Cells differentiate when transcription factors bind accessible cis-regulatory elements to establish specific gene expression programs. In differentiating embryonic stem cells, chromatin at lineage-restricted genes becomes sequentially accessible, probably by means of ‘pioneer’ transcription factor activity, but tissues may use other strategies in vivo. Lateral inhibition is a pervasive process in which one cell forces a different identity on its neighbours, and it is unclear how chromatin in equipotent progenitors undergoing lateral inhibition quickly enables distinct, transiently reversible cell fates.

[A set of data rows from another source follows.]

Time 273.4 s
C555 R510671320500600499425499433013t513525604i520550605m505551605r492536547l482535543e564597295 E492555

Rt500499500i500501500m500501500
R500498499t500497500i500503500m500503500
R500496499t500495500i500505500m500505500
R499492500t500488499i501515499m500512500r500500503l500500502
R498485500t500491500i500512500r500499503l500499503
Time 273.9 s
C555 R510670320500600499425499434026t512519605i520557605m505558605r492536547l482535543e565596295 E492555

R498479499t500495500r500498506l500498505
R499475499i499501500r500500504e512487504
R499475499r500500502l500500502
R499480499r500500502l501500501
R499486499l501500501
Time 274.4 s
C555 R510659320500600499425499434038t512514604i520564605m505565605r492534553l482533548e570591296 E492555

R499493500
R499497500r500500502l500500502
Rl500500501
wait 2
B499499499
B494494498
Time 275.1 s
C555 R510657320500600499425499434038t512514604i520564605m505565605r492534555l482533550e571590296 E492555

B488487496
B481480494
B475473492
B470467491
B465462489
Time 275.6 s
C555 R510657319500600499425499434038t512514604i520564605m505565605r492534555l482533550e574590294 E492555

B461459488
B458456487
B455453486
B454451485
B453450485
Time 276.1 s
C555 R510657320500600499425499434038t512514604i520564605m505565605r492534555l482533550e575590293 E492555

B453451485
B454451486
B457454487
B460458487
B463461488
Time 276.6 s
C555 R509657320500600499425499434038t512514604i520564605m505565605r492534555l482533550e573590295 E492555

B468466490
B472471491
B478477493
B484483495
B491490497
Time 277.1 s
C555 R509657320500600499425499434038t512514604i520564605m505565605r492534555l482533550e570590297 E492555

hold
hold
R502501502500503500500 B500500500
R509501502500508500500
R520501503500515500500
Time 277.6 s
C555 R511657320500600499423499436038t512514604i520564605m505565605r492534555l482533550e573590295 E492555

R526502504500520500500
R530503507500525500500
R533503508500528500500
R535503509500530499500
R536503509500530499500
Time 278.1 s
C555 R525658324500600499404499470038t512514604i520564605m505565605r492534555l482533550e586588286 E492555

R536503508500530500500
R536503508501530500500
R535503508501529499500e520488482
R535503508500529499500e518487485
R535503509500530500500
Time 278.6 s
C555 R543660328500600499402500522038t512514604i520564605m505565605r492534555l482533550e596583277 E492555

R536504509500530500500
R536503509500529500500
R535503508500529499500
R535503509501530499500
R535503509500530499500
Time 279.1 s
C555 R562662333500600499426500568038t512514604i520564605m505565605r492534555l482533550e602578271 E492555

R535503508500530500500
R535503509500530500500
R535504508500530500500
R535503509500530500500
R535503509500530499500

Here we report the chromatin and transcriptional underpinnings of differentiation in mouse small intestine crypts, where notch signalling mediates lateral inhibition to assign progenitor cells into absorptive or secretory lineages. Transcript profiles in isolated LGR5+ intestinal stem cells and secretory and absorptive progenitors indicated that each cell population was distinct and the progenitors specified. Nevertheless, secretory and absorptive progenitors showed comparable levels of H3K4me2 and H3K27ac histone marks and DNase I hypersensitivity—signifying accessible, permissive chromatin—at most of the same cis-elements. Enhancers acting uniquely in progenitors were well demarcated in LGR5+ intestinal stem cells, revealing early priming of chromatin for divergent transcriptional programs, and retained active marks well after lineages were specified. On this chromatin background, ATOH1, a secretory-specific transcription factor, controls lateral inhibition through delta-like notch ligand genes and also drives the expression of numerous secretory lineage genes. Depletion of ATOH1 from specified secretory cells converted them into functional enterocytes, indicating prolonged responsiveness of marked enhancers to the presence or absence of a key transcription factor. Thus, lateral inhibition and intestinal crypt lineage plasticity involve interaction of a lineage-restricted transcription factor with broadly permissive chromatin established in multipotent stem cells.